Factors that may influence the body iron status in the perinatal period are listed in Table 1. Low-birthweight and preterm infants have lower iron stores at birth and higher requirements due to more rapid postnatal growth and increased losses as a result of frequent iatrogenic phlebotomy [16]. During the first 2 months of life, the production of fetal Hb is replaced by that of adult Hb, leading to a decline in Hb concentration, while adult-type erythrocytes have a longer life span (120 days vs. 60–90 days for fetal erythrocytes) [57]. Subsequently, iron stores become augmented, and the ferritin concentration increases. During the following months, iron is transferred back from stores to the blood compartment, making the term infant virtually self-sufficient in iron during the first months of life [10]. Hence, the requirement for dietary iron during this period is minimal but depends greatly on the iron stores at birth.
By 4–6 months, iron stores decrease significantly, and the infant needs a generous DII while they triple their body weight and double their iron stores. The requirement of absorbed iron in infants aged 7–11 months was estimated to be approximately 0.8 mg/day [3].

3.1.2. Toddlers (1–3 Years of Age) and Children

Toddlers’ iron needs continue to be relatively large and are not always met by the typical toddler’s diet. Then, iron requirements increase slightly, owing to the slowdown of growth velocity and the decrease in endogenous losses [3]. The body iron related to body weight is relatively stable at approximately 40 mg/kg, while the average weight gain is approximately 7 kg between 1 and 4 years of age, 7.4 kg from 4 to 7 years of age, and 18 kg between 7 and 12 years of age [3]. The requirement for absorbed iron was estimated at 0.5 mg/day in children aged 1–6 years and at approximately 0.8 mg/day in children aged 7–11 years [3].

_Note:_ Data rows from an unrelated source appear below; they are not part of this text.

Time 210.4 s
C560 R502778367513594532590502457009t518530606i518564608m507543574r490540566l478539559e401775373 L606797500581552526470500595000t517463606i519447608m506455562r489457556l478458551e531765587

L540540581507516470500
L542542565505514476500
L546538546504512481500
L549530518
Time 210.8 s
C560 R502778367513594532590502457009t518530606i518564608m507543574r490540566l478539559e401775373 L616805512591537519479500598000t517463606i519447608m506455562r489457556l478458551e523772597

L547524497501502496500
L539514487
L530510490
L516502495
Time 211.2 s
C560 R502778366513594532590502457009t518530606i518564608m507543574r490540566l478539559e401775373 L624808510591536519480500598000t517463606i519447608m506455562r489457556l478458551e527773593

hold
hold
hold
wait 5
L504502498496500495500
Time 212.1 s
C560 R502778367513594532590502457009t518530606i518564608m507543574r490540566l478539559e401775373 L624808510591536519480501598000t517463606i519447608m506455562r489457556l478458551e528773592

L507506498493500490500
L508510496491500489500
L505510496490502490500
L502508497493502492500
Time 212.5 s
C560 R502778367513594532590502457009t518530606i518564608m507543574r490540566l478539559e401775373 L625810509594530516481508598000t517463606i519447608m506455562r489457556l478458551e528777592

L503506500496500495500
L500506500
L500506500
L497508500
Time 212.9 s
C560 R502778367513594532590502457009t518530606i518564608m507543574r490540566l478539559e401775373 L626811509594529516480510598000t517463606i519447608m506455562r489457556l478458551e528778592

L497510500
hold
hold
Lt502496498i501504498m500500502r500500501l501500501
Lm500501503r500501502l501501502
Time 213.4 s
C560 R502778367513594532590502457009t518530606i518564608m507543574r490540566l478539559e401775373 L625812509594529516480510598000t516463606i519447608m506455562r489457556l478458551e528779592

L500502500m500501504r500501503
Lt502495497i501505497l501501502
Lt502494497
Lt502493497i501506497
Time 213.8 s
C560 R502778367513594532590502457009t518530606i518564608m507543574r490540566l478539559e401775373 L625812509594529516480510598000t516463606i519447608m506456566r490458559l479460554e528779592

3.1.3. Adolescents (12–17 Years)

With puberty, iron requirements increase in both genders as a result of the acceleration of growth, along with an increase in lean body mass and an expansion of the total blood volume, to which the compensation of the periodic menstrual loss in girls after menarche must be added [58]. Of note is the wide variation of age at menarche. Between the age of 12 and 18 years, the average weight gain of boys is 27.8 kg and that of girls is 14.8 kg, and their requirements for absorbed iron are 1.27 and 1.13 mg/day, respectively [3].

3.2. Dietary Reference Values for Iron Intake

The dietary reference values (DRVs) set by different authorities and used to evaluate intake are very different from one another (Table 3). For infants up to 6 months, iron DRVs are estimated as adequate intake (AI), according to the average iron supply from breast milk [59,60]. For older infants and children, a factorial modeling is used, providing estimated average requirements (EAR) or population reference intake (PRI) [3,59,61]. The explanations for the differences in values include different bases for calculation and different estimations of dietary iron bioavailability. The EAR is the calculated daily intake level of dietary iron sufficient to meet the needs 50% of healthy children; the PRI is the adequate level for at least 97.5% of children and is sometimes given as the recommended dietary allowance. It is quite difficult to currently assess the adequacy of DII based on the EAR cut-point method, which is considered to underestimate the true prevalence of inadequacy [3,62]. Probabilistic methods, which consider both intake and requirement variability, might be a useful alternative provided that the iron requirement distribution is determined, which has only been carried out by the IOM [59,62]. Moreover, the DRVs do not fully account for the differences in the relative bioavailability of iron.

4. Actual Dietary Iron Intakes in Children

DII determination is considered as the only available marker to assess the risk of ID [6]. The DII is estimated from food consumption surveys. The results are difficult to compare from one country to another given the differences in the dietary assessment methods, tables of food composition used, population studied in different environmental and socioeconomic conditions, and reference values used to assess the adequacy of intakes. All surveys showed intakes more or less differing from recommendations according to countries and mode of feeding and a great interindividual variation whatever the age (Table 4) [3,22,58,63,64,65,66,67,68,69]. Data from other countries are scarce or are limited to specific areas in the country and/or special populations.
Most of the average DIIs reported are far lower than the reference values, and, even if their inadequacy cannot be asserted, given the reservations expressed above, they should be considered from the perspective of the risk of ID. However, according to their design and population enrolled, studies showed either a correlation between DII and iron status [14,70] or no correlation [71,72]. Nevertheless, monitoring the DII of children is necessary in each country to determine whether they are meeting the recommendations, and to guide public health strategies [6].

5. Dietary Iron

Given that ID prevalence in children remains high in many countries, and considering the subsequent health consequences, ID prevention is of global public health concern. The potential strategies to address optimal intake appeal first to offer a diverse diet with a variety of iron-rich foods with high iron bioavailability, alongside other strategies to reduce the risk factors of ID. A low iron content in the diet is indeed, apart from special risk factors or possible iron losses, the main reason for suboptimal intake, while not forgetting the importance of iron bioavailability.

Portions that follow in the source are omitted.